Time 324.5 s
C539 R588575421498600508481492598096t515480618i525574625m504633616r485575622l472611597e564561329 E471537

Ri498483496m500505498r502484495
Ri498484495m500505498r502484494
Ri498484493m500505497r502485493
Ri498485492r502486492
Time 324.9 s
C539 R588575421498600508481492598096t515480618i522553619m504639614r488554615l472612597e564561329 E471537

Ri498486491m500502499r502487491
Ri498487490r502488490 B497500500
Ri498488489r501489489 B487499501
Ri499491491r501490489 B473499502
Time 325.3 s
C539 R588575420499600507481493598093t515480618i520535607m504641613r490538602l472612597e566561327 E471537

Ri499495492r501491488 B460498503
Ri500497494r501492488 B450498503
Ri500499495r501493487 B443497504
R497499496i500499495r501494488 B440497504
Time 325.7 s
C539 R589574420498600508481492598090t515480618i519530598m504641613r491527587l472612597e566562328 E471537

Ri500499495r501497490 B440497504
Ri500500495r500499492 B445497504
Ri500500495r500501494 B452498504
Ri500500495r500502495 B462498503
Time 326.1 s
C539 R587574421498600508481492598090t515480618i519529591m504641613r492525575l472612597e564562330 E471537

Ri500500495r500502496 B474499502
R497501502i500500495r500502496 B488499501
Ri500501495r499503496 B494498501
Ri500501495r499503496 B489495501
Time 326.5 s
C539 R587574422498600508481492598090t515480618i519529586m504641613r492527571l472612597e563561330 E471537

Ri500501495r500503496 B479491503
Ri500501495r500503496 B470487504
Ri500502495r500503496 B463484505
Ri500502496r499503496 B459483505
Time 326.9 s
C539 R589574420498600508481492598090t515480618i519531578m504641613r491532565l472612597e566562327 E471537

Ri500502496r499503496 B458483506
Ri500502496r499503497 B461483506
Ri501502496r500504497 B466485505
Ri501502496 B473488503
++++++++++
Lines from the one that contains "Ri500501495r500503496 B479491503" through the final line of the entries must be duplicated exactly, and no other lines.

Ri500501495r500503496 B479491503
Ri500501495r500503496 B470487504
Ri500502495r500503496 B463484505
Ri500502496r499503496 B459483505
Time 326.9 s
C539 R589574420498600508481492598090t515480618i519531578m504641613r491532565l472612597e566562327 E471537

Ri500502496r499503496 B458483506
Ri500502496r499503497 B461483506
Ri501502496r500504497 B466485505
Ri501502496 B473488503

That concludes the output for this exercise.